Department of Neuropathology, Charité - Universitätsmedizin Berlin, Berlin, Germany.
Neuropathol Appl Neurobiol. 2012 Dec;38(7):632-46. doi: 10.1111/j.1365-2990.2012.01302.x.
Immune-mediated necrotizing myopathies (IMNMs) are now well recognized among the so-called idiopathic inflammatory myopathies (IIMs), which also comprise dermatomyositis (DM), polymyositis (PM), sporadic inclusion body myositis (sIBM) and non-specific myositis. All of these conditions are defined on the basis of distinct clinical symptoms, in combination with results derived from muscle biopsy and additional data, such as measurement of the serum creatine kinase (CK) level as well as myositis-associated and myositis-specific autoantibodies, electromyography (EMG) and modern imaging techniques. Importantly, diagnosis of one of the above mentioned myositis forms implies a specific clinical syndrome or a distinct disease. However, there is considerable clinical heterogeneity, and overlap requiring further diagnostic precision. Classification and subclassification of IIMs are highly debated and the subjects of intense research, especially as clinical trials with anti-inflammatory agents should follow universally defined and accepted criteria. This review focuses on the description of the spectrum of immune-mediated necrotizing myopathies with an emphasis on their myopathological features.

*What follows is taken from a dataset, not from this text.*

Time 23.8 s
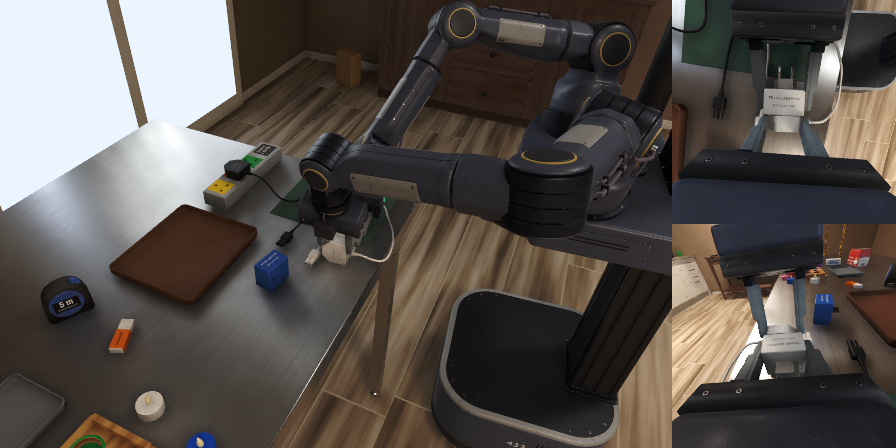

免疫介导的坏死性肌病(IMNM)现在已被认为是所谓的特发性炎性肌病(IIM)中的一种,后者还包括皮肌炎(DM)、多发性肌炎(PM)、散发性包涵体肌炎(sIBM)和非特异性肌炎。所有这些疾病都是基于不同的临床症状来定义的,同时结合肌肉活检和其他数据的结果,如血清肌酸激酶(CK)水平以及肌炎相关和肌炎特异性自身抗体、肌电图(EMG)和现代成像技术的测量结果。重要的是,上述任何一种肌炎形式的诊断都意味着存在特定的临床综合征或特定的疾病。然而,仍存在相当大的临床异质性和重叠,需要进一步提高诊断的准确性。IIM 的分类和亚型划分存在很大争议,也是研究的热点,特别是在临床试验中,应该采用普遍定义和接受的标准。这篇综述重点介绍了免疫介导的坏死性肌病的谱,并强调了其肌病理特征。